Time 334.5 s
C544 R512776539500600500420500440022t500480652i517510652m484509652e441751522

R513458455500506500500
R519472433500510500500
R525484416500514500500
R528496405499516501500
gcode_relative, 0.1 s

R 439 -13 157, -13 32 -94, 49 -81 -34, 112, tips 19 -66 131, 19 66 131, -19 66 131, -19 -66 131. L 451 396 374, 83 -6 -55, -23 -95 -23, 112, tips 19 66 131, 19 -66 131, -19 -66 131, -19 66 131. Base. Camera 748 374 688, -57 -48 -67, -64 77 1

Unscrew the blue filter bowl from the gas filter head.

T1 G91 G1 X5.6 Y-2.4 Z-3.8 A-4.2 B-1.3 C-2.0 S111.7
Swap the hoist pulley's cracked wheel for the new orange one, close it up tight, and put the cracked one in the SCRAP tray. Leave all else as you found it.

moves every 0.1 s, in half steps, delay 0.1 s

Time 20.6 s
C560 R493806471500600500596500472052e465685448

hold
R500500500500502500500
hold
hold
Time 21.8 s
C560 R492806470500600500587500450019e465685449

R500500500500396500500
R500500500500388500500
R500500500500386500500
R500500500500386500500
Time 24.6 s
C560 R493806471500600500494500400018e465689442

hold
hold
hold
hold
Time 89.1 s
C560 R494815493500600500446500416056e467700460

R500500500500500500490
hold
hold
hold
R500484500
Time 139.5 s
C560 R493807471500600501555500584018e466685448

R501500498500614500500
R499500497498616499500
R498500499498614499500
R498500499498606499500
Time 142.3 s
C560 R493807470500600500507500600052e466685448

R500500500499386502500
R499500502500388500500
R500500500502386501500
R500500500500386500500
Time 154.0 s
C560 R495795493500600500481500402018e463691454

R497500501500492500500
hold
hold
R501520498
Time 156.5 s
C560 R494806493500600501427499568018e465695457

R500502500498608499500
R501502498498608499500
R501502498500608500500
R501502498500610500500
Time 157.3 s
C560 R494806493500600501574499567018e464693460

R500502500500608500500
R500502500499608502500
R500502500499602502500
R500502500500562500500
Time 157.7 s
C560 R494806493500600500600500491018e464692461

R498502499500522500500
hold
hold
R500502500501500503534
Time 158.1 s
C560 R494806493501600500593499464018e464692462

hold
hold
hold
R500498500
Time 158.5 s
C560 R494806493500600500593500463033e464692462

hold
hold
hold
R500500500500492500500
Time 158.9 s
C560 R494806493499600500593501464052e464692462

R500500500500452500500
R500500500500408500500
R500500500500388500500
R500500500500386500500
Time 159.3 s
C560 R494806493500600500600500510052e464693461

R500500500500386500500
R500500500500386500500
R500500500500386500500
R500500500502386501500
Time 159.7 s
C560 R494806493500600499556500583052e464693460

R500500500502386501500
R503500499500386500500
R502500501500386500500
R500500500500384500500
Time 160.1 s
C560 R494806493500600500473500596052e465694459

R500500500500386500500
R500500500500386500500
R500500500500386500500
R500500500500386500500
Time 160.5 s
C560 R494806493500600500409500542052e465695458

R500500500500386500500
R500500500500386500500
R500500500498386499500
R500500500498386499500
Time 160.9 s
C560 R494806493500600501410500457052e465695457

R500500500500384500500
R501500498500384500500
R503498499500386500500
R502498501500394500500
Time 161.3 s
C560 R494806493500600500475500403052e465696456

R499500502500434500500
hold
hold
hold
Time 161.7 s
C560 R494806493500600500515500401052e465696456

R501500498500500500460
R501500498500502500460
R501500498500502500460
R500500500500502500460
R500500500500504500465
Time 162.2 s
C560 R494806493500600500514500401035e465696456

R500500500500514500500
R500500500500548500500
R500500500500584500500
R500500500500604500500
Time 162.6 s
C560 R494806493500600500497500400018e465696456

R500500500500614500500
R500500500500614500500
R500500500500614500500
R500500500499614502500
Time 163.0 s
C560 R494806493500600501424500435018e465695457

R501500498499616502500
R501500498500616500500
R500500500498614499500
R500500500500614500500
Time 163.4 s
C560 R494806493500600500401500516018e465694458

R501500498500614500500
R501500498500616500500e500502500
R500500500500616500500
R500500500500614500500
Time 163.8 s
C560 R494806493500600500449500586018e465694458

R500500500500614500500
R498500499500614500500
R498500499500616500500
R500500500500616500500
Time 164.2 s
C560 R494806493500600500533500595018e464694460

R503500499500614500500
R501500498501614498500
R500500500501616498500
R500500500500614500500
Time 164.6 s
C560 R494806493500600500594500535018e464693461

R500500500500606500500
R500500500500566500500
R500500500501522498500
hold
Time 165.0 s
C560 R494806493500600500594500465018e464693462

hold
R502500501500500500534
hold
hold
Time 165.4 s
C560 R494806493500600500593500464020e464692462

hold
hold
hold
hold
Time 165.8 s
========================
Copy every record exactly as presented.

Time 334.5 s
C544 R512776539500600500420500440022t500480652i517510652m484509652e441751522

R513458455500506500500
R519472433500510500500
R525484416500514500500
R528496405499516501500
gcode_relative, 0.1 s

R 439 -13 157, -13 32 -94, 49 -81 -34, 112, tips 19 -66 131, 19 66 131, -19 66 131, -19 -66 131. L 451 396 374, 83 -6 -55, -23 -95 -23, 112, tips 19 66 131, 19 -66 131, -19 -66 131, -19 66 131. Base. Camera 748 374 688, -57 -48 -67, -64 77 1

Unscrew the blue filter bowl from the gas filter head.

T1 G91 G1 X5.6 Y-2.4 Z-3.8 A-4.2 B-1.3 C-2.0 S111.7
Swap the hoist pulley's cracked wheel for the new orange one, close it up tight, and put the cracked one in the SCRAP tray. Leave all else as you found it.

moves every 0.1 s, in half steps, delay 0.1 s

Time 20.6 s
C560 R493806471500600500596500472052e465685448

hold
R500500500500502500500
hold
hold
Time 21.8 s
C560 R492806470500600500587500450019e465685449

R500500500500396500500
R500500500500388500500
R500500500500386500500
R500500500500386500500
Time 24.6 s
C560 R493806471500600500494500400018e465689442

hold
hold
hold
hold
Time 89.1 s
C560 R494815493500600500446500416056e467700460

R500500500500500500490
hold
hold
hold
R500484500
Time 139.5 s
C560 R493807471500600501555500584018e466685448

R501500498500614500500
R499500497498616499500
R498500499498614499500
R498500499498606499500
Time 142.3 s
C560 R493807470500600500507500600052e466685448

R500500500499386502500
R499500502500388500500
R500500500502386501500
R500500500500386500500
Time 154.0 s
C560 R495795493500600500481500402018e463691454

R497500501500492500500
hold
hold
R501520498
Time 156.5 s
C560 R494806493500600501427499568018e465695457

R500502500498608499500
R501502498498608499500
R501502498500608500500
R501502498500610500500
Time 157.3 s
C560 R494806493500600501574499567018e464693460

R500502500500608500500
R500502500499608502500
R500502500499602502500
R500502500500562500500
Time 157.7 s
C560 R494806493500600500600500491018e464692461

R498502499500522500500
hold
hold
R500502500501500503534
Time 158.1 s
C560 R494806493501600500593499464018e464692462

hold
hold
hold
R500498500
Time 158.5 s
C560 R494806493500600500593500463033e464692462

hold
hold
hold
R500500500500492500500
Time 158.9 s
C560 R494806493499600500593501464052e464692462

R500500500500452500500
R500500500500408500500
R500500500500388500500
R500500500500386500500
Time 159.3 s
C560 R494806493500600500600500510052e464693461

R500500500500386500500
R500500500500386500500
R500500500500386500500
R500500500502386501500
Time 159.7 s
C560 R494806493500600499556500583052e464693460

R500500500502386501500
R503500499500386500500
R502500501500386500500
R500500500500384500500
Time 160.1 s
C560 R494806493500600500473500596052e465694459

R500500500500386500500
R500500500500386500500
R500500500500386500500
R500500500500386500500
Time 160.5 s
C560 R494806493500600500409500542052e465695458

R500500500500386500500
R500500500500386500500
R500500500498386499500
R500500500498386499500
Time 160.9 s
C560 R494806493500600501410500457052e465695457

R500500500500384500500
R501500498500384500500
R503498499500386500500
R502498501500394500500
Time 161.3 s
C560 R494806493500600500475500403052e465696456

R499500502500434500500
hold
hold
hold
Time 161.7 s
C560 R494806493500600500515500401052e465696456

R501500498500500500460
R501500498500502500460
R501500498500502500460
R500500500500502500460
R500500500500504500465
Time 162.2 s
C560 R494806493500600500514500401035e465696456

R500500500500514500500
R500500500500548500500
R500500500500584500500
R500500500500604500500
Time 162.6 s
C560 R494806493500600500497500400018e465696456

R500500500500614500500
R500500500500614500500
R500500500500614500500
R500500500499614502500
Time 163.0 s
C560 R494806493500600501424500435018e465695457

R501500498499616502500
R501500498500616500500
R500500500498614499500
R500500500500614500500
Time 163.4 s
C560 R494806493500600500401500516018e465694458

R501500498500614500500
R501500498500616500500e500502500
R500500500500616500500
R500500500500614500500
Time 163.8 s
C560 R494806493500600500449500586018e465694458

R500500500500614500500
R498500499500614500500
R498500499500616500500
R500500500500616500500
Time 164.2 s
C560 R494806493500600500533500595018e464694460

R503500499500614500500
R501500498501614498500
R500500500501616498500
R500500500500614500500
Time 164.6 s
C560 R494806493500600500594500535018e464693461

R500500500500606500500
R500500500500566500500
R500500500501522498500
hold
Time 165.0 s
C560 R494806493500600500594500465018e464693462

hold
R502500501500500500534
hold
hold
Time 165.4 s
C560 R494806493500600500593500464020e464692462

hold
hold
hold
hold
Time 165.8 s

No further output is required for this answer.